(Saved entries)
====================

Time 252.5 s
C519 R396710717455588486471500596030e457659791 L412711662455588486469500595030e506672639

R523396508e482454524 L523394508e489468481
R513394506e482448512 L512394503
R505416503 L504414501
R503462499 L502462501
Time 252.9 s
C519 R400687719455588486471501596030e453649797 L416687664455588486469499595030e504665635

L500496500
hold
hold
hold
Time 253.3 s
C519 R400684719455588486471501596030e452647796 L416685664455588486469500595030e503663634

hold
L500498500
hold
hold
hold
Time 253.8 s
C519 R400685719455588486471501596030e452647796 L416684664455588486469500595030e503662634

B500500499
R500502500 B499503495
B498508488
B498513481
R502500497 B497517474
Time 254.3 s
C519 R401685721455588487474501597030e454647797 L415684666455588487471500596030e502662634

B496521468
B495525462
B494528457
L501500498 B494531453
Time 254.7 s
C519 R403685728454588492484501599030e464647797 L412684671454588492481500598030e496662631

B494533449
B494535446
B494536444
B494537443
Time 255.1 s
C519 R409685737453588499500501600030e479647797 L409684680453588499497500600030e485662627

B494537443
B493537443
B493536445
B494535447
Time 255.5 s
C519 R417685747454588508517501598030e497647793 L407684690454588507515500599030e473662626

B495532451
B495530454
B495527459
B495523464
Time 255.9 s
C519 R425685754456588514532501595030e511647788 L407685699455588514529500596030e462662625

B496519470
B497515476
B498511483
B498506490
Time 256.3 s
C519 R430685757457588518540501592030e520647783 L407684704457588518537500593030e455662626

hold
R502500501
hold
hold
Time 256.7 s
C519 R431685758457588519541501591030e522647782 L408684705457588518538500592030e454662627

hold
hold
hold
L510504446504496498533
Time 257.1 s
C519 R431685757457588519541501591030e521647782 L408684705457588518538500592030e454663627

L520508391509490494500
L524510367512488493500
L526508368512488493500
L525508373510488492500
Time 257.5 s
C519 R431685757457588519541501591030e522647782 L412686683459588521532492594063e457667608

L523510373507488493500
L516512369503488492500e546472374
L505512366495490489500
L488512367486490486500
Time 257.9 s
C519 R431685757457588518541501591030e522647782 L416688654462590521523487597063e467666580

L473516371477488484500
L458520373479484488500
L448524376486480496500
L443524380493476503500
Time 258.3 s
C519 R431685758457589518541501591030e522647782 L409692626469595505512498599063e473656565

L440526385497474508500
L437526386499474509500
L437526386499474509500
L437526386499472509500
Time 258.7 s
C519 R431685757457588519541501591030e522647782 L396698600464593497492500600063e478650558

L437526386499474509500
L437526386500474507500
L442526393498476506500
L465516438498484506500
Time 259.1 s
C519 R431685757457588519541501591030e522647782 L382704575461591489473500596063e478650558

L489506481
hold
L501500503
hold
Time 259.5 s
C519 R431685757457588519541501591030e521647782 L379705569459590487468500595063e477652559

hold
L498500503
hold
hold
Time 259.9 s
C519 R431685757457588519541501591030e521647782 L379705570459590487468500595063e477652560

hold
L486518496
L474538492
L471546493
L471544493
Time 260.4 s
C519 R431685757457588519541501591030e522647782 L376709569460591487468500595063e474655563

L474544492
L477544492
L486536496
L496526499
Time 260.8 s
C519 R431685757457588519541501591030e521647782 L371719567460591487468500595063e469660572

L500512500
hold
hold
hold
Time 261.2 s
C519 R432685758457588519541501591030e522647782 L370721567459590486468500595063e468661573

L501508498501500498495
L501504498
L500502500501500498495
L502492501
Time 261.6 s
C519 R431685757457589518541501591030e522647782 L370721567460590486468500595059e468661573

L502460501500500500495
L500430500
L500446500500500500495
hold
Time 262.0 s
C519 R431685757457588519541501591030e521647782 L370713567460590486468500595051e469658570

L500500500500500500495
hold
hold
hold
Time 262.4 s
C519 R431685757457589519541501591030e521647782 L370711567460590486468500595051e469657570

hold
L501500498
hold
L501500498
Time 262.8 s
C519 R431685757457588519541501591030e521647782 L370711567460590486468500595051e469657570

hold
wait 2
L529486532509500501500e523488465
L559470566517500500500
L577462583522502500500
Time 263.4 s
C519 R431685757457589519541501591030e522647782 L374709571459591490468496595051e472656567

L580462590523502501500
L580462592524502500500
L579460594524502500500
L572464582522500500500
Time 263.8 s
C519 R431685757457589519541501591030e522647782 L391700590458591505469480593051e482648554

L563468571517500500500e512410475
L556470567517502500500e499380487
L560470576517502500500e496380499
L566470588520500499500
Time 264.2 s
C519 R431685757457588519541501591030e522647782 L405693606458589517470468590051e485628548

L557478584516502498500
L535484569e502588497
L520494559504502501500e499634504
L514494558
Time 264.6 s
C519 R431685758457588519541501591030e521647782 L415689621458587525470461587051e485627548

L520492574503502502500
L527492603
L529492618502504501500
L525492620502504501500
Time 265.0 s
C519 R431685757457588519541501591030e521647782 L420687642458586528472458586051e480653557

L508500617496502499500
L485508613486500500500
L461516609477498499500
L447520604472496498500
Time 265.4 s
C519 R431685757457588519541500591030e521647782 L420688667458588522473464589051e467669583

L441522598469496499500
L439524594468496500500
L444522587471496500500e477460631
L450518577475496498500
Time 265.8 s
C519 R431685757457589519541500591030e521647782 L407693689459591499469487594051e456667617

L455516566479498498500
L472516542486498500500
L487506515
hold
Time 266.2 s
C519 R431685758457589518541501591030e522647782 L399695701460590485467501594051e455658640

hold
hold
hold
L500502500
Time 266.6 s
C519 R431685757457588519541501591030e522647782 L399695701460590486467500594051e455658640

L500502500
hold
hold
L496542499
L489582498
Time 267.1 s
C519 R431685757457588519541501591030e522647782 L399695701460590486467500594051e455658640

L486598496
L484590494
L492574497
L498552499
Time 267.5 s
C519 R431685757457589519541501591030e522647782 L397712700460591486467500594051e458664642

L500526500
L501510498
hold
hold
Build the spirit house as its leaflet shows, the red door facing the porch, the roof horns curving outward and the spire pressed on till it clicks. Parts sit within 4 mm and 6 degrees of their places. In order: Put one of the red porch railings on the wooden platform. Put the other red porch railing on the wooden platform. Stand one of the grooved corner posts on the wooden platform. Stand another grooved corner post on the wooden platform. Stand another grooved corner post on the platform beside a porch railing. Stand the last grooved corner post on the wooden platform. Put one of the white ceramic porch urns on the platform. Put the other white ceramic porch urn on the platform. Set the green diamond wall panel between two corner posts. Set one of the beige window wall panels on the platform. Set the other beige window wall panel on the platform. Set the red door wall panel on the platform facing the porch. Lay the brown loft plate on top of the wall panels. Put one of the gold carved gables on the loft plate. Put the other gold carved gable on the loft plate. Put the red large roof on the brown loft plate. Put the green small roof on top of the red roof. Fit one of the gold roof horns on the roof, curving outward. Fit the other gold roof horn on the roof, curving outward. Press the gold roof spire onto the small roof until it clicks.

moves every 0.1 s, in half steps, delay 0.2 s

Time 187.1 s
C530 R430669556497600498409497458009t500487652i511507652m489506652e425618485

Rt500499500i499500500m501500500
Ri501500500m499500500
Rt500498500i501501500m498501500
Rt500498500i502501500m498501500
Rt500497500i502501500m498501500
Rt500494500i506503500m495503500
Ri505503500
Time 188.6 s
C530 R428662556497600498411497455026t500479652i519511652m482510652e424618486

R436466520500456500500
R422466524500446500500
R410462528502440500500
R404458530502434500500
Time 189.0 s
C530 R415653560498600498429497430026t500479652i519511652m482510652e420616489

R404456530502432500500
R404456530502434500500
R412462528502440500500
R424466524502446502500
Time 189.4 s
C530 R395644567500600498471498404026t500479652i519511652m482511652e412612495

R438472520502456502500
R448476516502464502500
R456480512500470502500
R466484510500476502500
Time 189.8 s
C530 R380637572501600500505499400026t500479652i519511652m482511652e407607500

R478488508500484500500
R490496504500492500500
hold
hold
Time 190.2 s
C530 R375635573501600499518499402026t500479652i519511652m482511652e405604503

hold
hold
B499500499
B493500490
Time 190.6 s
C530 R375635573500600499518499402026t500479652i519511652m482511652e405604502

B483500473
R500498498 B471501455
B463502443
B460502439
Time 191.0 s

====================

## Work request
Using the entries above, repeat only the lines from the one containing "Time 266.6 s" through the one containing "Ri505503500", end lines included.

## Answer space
Time 266.6 s
C519 R431685757457588519541501591030e522647782 L399695701460590486467500594051e455658640

L500502500
hold
hold
L496542499
L489582498
Time 267.1 s
C519 R431685757457588519541501591030e522647782 L399695701460590486467500594051e455658640

L486598496
L484590494
L492574497
L498552499
Time 267.5 s
C519 R431685757457589519541501591030e522647782 L397712700460591486467500594051e458664642

L500526500
L501510498
hold
hold
Build the spirit house as its leaflet shows, the red door facing the porch, the roof horns curving outward and the spire pressed on till it clicks. Parts sit within 4 mm and 6 degrees of their places. In order: Put one of the red porch railings on the wooden platform. Put the other red porch railing on the wooden platform. Stand one of the grooved corner posts on the wooden platform. Stand another grooved corner post on the wooden platform. Stand another grooved corner post on the platform beside a porch railing. Stand the last grooved corner post on the wooden platform. Put one of the white ceramic porch urns on the platform. Put the other white ceramic porch urn on the platform. Set the green diamond wall panel between two corner posts. Set one of the beige window wall panels on the platform. Set the other beige window wall panel on the platform. Set the red door wall panel on the platform facing the porch. Lay the brown loft plate on top of the wall panels. Put one of the gold carved gables on the loft plate. Put the other gold carved gable on the loft plate. Put the red large roof on the brown loft plate. Put the green small roof on top of the red roof. Fit one of the gold roof horns on the roof, curving outward. Fit the other gold roof horn on the roof, curving outward. Press the gold roof spire onto the small roof until it clicks.

moves every 0.1 s, in half steps, delay 0.2 s

Time 187.1 s
C530 R430669556497600498409497458009t500487652i511507652m489506652e425618485

Rt500499500i499500500m501500500
Ri501500500m499500500
Rt500498500i501501500m498501500
Rt500498500i502501500m498501500
Rt500497500i502501500m498501500
Rt500494500i506503500m495503500
Ri505503500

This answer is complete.